Napkins, Please

Todd Coleman

To believe in the chili burger is to turn matters slightly on their head because the usual criteria of a good burger—the char of the meat, the toastiness of the bun, and the crispness of the lettuce and pickles—are secondary. What matters above all else is that ladleful of mildly sweet and spicy beef chili. For more than 60 years, the chili burger at Tommy's in Los Angeles—particularly its first location, on the corner of Beverly and Rampart boulevards—has been the gold standard of this toothsome genre. That Tommy's didn't invent the chili burger (that honor goes to a long-gone LA restaurant called Ptomaine Tommy's) seems beside the point.

Started in 1946 by one Tommy Koulax, the son of Greek immigrants, Tommy's was built for American car culture: the dining area is a narrow ledge of wood that snakes around the parking lot and encircles a service window.

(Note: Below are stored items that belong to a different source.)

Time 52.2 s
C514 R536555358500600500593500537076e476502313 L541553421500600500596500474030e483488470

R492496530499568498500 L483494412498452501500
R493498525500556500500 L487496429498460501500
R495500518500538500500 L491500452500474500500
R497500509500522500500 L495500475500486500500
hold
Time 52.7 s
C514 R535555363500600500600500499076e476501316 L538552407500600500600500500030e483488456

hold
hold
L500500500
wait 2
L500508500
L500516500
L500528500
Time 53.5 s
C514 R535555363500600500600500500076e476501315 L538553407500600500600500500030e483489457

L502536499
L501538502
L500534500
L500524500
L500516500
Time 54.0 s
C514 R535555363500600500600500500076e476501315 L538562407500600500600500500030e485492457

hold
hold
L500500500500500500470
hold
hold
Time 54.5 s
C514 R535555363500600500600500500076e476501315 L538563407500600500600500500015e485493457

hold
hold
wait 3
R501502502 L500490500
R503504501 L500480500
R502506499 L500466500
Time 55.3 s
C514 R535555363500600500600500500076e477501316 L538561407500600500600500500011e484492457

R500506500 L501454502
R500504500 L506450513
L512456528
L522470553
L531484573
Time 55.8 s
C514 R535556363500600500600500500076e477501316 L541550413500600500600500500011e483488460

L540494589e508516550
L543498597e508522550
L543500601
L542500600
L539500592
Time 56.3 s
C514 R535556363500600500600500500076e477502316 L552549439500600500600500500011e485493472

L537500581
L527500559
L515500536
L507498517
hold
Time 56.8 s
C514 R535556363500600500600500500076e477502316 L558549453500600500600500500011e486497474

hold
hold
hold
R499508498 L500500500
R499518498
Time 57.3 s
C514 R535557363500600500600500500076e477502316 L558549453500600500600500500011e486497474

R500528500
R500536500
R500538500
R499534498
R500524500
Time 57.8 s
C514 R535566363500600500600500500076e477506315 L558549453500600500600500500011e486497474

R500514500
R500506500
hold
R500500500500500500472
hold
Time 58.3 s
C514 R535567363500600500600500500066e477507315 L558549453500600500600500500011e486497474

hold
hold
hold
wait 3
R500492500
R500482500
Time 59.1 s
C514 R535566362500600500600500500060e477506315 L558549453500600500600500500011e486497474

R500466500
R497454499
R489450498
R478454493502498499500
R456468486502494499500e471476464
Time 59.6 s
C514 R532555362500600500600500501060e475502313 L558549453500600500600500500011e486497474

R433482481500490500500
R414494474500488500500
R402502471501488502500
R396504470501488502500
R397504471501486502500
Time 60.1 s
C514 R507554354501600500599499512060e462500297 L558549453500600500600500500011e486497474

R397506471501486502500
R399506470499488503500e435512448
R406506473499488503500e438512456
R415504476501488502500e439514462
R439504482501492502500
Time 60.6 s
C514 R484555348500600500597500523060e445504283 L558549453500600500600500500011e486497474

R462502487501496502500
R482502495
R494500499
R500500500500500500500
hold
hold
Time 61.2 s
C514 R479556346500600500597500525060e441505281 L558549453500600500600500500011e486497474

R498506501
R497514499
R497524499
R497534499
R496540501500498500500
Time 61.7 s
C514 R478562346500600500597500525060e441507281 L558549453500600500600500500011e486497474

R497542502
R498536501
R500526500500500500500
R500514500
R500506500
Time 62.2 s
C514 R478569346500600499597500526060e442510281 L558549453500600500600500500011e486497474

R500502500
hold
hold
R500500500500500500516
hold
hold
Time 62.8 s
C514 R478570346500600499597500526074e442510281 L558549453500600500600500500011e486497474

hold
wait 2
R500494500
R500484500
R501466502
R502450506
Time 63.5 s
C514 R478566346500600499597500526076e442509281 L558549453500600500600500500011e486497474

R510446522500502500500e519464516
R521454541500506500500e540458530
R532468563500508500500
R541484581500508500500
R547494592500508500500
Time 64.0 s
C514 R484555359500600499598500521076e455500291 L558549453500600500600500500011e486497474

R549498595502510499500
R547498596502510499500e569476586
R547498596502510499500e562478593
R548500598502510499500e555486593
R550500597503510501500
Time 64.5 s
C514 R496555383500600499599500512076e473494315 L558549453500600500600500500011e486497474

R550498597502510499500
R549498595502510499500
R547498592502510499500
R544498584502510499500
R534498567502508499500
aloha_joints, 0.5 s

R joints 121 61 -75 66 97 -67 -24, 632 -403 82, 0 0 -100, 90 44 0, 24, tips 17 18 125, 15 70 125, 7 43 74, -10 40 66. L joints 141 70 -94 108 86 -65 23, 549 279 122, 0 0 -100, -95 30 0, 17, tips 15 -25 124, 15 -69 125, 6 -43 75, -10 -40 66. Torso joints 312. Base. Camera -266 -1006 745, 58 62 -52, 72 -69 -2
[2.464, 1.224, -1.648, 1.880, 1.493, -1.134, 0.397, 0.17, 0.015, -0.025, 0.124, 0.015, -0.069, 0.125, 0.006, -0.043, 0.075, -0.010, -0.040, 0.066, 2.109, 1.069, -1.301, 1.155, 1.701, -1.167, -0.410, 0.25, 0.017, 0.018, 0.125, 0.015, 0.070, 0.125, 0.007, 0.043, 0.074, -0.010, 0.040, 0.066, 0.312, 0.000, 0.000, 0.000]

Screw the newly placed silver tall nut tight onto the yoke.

There you'll be asked chili or not. You answer, of course, in the affirmative and are presented with a thing of beauty, temptation itself enclosed in yellow waxed paper. You unwrap the burger halfway, to keep it from spilling. You bite into it: first the pillowy bun, then the tangy-sweet chili, and finally the beef. Pure satisfaction.

Look around you. In the smoky dusk, beneath the improbably gorgeous shades of sky that an LA evening is capable of producing, you feel as if you'd found your way to the city's very heart. Perched on that wooden ledge alongside you is a cross section of Angelenos: cholos, clubbers, cops. At this moment, you are all of like hearts and minds. You wish you'd ordered a double, so you get up and return to the window. Give me one, with chili.